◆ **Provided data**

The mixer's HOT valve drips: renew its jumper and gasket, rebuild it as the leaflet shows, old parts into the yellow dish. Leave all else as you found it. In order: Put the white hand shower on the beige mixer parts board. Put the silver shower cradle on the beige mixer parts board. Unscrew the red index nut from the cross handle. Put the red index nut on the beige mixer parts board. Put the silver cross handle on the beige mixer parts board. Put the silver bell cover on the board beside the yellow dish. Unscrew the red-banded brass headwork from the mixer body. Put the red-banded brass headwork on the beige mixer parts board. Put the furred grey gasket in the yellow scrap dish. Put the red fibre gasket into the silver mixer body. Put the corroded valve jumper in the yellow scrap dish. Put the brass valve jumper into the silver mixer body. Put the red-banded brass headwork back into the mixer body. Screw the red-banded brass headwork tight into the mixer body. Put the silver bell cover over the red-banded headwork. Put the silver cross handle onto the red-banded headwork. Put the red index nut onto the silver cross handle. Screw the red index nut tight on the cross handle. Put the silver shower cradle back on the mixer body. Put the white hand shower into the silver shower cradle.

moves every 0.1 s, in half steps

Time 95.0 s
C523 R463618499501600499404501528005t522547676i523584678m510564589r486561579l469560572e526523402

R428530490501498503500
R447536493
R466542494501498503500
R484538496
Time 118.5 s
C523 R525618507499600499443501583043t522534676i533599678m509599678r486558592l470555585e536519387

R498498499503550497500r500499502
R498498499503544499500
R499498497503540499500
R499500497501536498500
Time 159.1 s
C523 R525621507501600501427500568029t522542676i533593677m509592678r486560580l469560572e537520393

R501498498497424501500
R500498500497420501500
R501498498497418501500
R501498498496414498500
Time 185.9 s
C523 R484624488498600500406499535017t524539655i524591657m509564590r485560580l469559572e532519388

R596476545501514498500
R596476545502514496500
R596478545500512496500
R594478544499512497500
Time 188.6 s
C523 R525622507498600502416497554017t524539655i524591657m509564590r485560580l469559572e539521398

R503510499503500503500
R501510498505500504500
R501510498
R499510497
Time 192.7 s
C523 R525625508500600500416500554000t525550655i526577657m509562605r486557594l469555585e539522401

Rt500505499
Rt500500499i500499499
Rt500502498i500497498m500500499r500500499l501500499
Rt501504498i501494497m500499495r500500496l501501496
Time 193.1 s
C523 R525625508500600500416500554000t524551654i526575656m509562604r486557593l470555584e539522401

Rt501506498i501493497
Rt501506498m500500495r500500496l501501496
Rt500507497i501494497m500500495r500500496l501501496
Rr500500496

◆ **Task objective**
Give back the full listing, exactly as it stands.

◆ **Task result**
The mixer's HOT valve drips: renew its jumper and gasket, rebuild it as the leaflet shows, old parts into the yellow dish. Leave all else as you found it. In order: Put the white hand shower on the beige mixer parts board. Put the silver shower cradle on the beige mixer parts board. Unscrew the red index nut from the cross handle. Put the red index nut on the beige mixer parts board. Put the silver cross handle on the beige mixer parts board. Put the silver bell cover on the board beside the yellow dish. Unscrew the red-banded brass headwork from the mixer body. Put the red-banded brass headwork on the beige mixer parts board. Put the furred grey gasket in the yellow scrap dish. Put the red fibre gasket into the silver mixer body. Put the corroded valve jumper in the yellow scrap dish. Put the brass valve jumper into the silver mixer body. Put the red-banded brass headwork back into the mixer body. Screw the red-banded brass headwork tight into the mixer body. Put the silver bell cover over the red-banded headwork. Put the silver cross handle onto the red-banded headwork. Put the red index nut onto the silver cross handle. Screw the red index nut tight on the cross handle. Put the silver shower cradle back on the mixer body. Put the white hand shower into the silver shower cradle.

moves every 0.1 s, in half steps

Time 95.0 s
C523 R463618499501600499404501528005t522547676i523584678m510564589r486561579l469560572e526523402

R428530490501498503500
R447536493
R466542494501498503500
R484538496
Time 118.5 s
C523 R525618507499600499443501583043t522534676i533599678m509599678r486558592l470555585e536519387

R498498499503550497500r500499502
R498498499503544499500
R499498497503540499500
R499500497501536498500
Time 159.1 s
C523 R525621507501600501427500568029t522542676i533593677m509592678r486560580l469560572e537520393

R501498498497424501500
R500498500497420501500
R501498498497418501500
R501498498496414498500
Time 185.9 s
C523 R484624488498600500406499535017t524539655i524591657m509564590r485560580l469559572e532519388

R596476545501514498500
R596476545502514496500
R596478545500512496500
R594478544499512497500
Time 188.6 s
C523 R525622507498600502416497554017t524539655i524591657m509564590r485560580l469559572e539521398

R503510499503500503500
R501510498505500504500
R501510498
R499510497
Time 192.7 s
C523 R525625508500600500416500554000t525550655i526577657m509562605r486557594l469555585e539522401

Rt500505499
Rt500500499i500499499
Rt500502498i500497498m500500499r500500499l501500499
Rt501504498i501494497m500499495r500500496l501501496
Time 193.1 s
C523 R525625508500600500416500554000t524551654i526575656m509562604r486557593l470555584e539522401

Rt501506498i501493497
Rt501506498m500500495r500500496l501501496
Rt500507497i501494497m500500495r500500496l501501496
Rr500500496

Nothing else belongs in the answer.